A 75-year-old man presented with a 3-month history of asymptomatic nodules with alopecia on the scalp. He said that 3 years before this presentation, he had undergone total gastrectomy with Roux-en-Y anastomosis and extended lymphadenectomy due to poorly differentiated, diffuse gastric adenocarcinoma with locoregional metastatic lymph nodes. For 24 weeks after that, he had received 8 cycles of chemotherapy with epirubicin, cisplatin, and 5-fluorouracil. At a 2-year follow-up, there was no evidence of recurrence or metastasis.
On examination, 2 round, smooth, pink, rubbery nodules were noted in the occipital region (Figure 1). The patient said that the nodules had gradually grown in size over the past 3 months.
Dermoscopy showed a round, pink nodule with thick linear and arborizing vessels, shiny white structureless areas, and loss of follicular openings (Figure 2). Biopsy of a nodule revealed adenocarcinoma with diffuse infiltration of carcinoma cells arranged as single cells and forming tubules and glands in the dermis and subcutis. On immunohistochemical study, the neoplastic cells were positive for cytokeratin 7, cytokeratin 20, caudal-type homeobox 2, and villin, and negative for special AT-rich sequence-binding protein 2. The patient was referred to the oncology department, where metastasis to the abdominal cavity and lymph nodes was identified. The patient refused further chemotherapy and died 1 year later.

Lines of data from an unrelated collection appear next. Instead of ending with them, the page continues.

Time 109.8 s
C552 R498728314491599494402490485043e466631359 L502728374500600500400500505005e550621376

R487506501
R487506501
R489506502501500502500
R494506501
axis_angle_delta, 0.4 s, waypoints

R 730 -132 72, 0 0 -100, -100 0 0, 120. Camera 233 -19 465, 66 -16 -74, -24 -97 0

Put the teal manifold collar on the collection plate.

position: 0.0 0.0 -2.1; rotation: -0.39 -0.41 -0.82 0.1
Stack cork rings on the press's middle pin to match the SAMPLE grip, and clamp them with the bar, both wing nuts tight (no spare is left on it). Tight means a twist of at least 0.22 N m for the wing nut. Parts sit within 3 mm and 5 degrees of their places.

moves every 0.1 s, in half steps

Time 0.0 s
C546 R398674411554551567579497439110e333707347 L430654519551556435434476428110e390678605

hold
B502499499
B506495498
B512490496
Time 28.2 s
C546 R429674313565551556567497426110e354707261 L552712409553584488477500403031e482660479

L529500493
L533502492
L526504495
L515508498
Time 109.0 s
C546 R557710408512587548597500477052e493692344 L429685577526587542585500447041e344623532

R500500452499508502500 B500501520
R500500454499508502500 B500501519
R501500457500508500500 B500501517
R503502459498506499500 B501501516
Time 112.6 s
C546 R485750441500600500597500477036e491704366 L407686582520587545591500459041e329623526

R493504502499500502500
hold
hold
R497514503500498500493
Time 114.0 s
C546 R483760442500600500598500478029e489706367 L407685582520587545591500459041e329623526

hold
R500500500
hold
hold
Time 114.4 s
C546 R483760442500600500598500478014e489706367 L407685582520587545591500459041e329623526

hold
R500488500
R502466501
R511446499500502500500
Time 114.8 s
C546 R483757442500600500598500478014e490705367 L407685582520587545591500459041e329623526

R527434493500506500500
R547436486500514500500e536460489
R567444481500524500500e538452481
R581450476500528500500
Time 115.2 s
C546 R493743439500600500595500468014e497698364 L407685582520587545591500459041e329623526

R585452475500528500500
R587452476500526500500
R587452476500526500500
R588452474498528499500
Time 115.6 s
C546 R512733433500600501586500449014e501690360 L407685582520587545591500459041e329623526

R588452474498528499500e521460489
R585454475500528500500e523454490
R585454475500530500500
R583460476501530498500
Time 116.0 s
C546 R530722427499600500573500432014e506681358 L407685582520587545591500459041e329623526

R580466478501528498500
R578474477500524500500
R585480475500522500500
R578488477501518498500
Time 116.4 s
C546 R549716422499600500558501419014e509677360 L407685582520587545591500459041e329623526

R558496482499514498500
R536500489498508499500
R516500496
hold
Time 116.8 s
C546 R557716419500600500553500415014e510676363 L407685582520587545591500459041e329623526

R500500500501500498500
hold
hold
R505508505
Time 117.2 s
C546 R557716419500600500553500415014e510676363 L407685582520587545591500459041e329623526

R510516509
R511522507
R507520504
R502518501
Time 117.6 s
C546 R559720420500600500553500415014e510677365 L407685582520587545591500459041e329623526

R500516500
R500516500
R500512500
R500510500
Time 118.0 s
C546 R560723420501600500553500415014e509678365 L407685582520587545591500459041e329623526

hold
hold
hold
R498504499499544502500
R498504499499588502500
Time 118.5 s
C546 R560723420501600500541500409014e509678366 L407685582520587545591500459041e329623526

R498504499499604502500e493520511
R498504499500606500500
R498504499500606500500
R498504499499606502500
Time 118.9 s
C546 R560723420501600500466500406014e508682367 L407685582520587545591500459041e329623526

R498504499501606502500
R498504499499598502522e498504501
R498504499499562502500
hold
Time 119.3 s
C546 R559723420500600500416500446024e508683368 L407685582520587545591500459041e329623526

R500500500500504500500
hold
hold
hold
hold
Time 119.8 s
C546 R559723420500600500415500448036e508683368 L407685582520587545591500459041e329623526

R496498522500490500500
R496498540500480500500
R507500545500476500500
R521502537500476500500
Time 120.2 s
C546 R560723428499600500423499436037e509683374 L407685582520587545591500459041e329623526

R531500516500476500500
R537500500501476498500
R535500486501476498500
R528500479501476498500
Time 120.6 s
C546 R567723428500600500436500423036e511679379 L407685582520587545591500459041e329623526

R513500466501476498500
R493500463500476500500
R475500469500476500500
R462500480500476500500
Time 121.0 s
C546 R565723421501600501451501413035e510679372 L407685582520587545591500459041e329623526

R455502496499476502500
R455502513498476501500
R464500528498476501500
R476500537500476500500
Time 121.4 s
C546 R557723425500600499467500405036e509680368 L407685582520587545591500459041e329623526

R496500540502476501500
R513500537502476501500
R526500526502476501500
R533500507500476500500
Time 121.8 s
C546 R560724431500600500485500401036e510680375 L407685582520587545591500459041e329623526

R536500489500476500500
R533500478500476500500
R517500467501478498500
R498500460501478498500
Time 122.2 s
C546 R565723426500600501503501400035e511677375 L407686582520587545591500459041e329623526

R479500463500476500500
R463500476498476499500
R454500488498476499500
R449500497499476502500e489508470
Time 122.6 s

CUTANEOUS METASTASIS FROM GASTRIC CARCINOMA
Cutaneous metastases from visceral carcinomas are rare, with an overall incidence of 0.7% to 9%.1 The scalp is one of the most frequent cutaneous sites of distant metastasis from visceral carcinomas, and most lesions have a nodular presentation.2 Alopecia neoplastica is a cutaneous metastasis due to underlying cancer spreading to the scalp, accounting for 4% of all cutaneous metastasis, and associated with a poor prognosis.3
Alopecia neoplastica usually presents as single or multiple asymptomatic, reddish-violet or flesh-colored nodules with scarring alopecia, and is most prevalent in the frontal or parietal region of the scalp.3 It can also manifest as a plaque or patch.3 The primary tumor associated with alopecia neoplastica is most frequently in the gastrointestinal tract, followed by the breast, kidney, lung, and thyroid.3 Adenocarcinoma is the most frequent histologic subtype.3
The diagnosis of alopecia neoplastica can be challenging, but timely pathologic examination is critical, and immunohistochemistry is helpful in determining the origin of the tumor. It must be distinguished from common and benign alopecia conditions. Alopecia neoplastica indicates a poor prognosis for cancer patients, and a comprehensive evaluation is needed to guide treatment.
DISCLOSURES
The authors report no relevant financial relationships which, in the context of their contributions, could be perceived as a potential conflict of interest.